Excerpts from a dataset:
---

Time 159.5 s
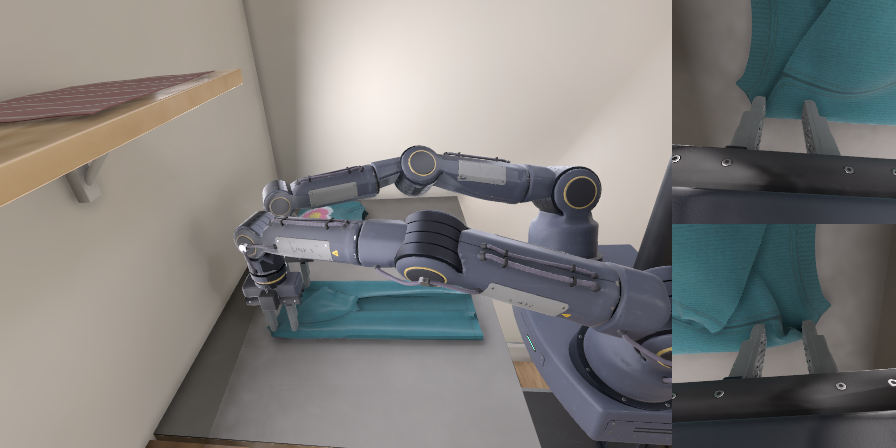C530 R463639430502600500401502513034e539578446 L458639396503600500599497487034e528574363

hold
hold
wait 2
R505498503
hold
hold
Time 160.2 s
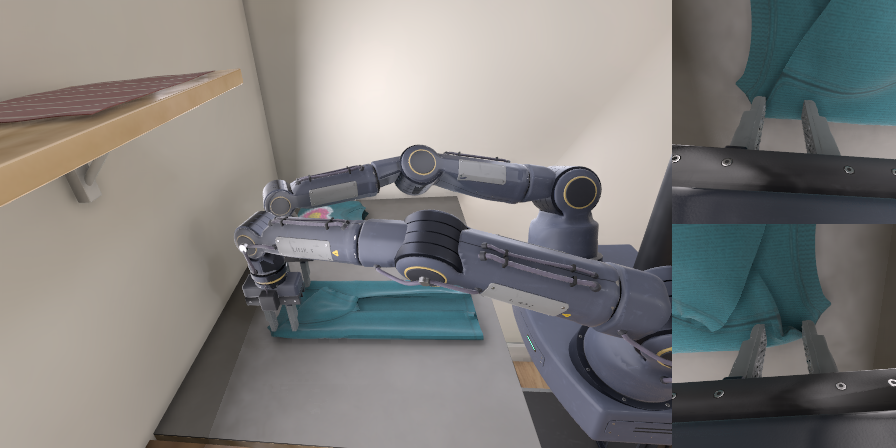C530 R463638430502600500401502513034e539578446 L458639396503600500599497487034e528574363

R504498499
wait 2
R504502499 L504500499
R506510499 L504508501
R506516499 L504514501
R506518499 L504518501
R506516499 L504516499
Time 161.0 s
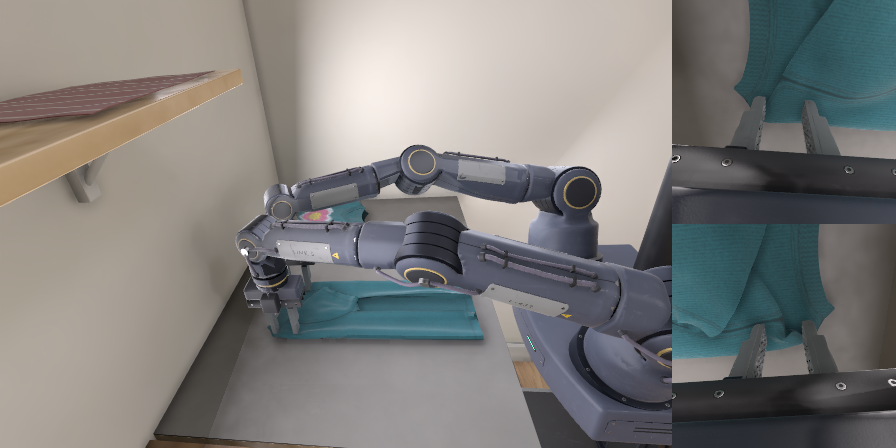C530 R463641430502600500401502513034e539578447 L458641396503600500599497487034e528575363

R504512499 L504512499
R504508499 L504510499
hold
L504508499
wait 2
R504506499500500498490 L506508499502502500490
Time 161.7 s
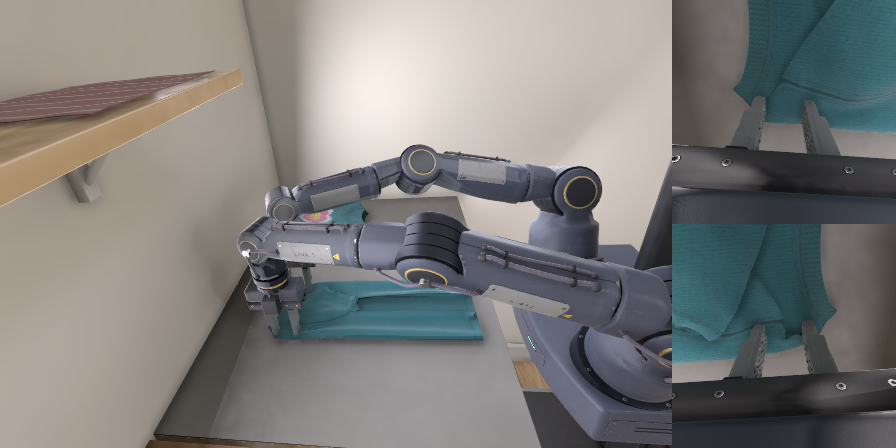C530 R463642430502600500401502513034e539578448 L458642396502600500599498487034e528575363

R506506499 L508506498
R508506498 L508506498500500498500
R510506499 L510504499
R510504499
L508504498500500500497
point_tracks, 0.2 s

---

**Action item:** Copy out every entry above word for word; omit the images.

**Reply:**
Time 159.5 s
C530 R463639430502600500401502513034e539578446 L458639396503600500599497487034e528574363

hold
hold
wait 2
R505498503
hold
hold
Time 160.2 s
C530 R463638430502600500401502513034e539578446 L458639396503600500599497487034e528574363

R504498499
wait 2
R504502499 L504500499
R506510499 L504508501
R506516499 L504514501
R506518499 L504518501
R506516499 L504516499
Time 161.0 s
C530 R463641430502600500401502513034e539578447 L458641396503600500599497487034e528575363

R504512499 L504512499
R504508499 L504510499
hold
L504508499
wait 2
R504506499500500498490 L506508499502502500490
Time 161.7 s
C530 R463642430502600500401502513034e539578448 L458642396502600500599498487034e528575363

R506506499 L508506498
R508506498 L508506498500500498500
R510506499 L510504499
R510504499
L508504498500500500497
point_tracks, 0.2 s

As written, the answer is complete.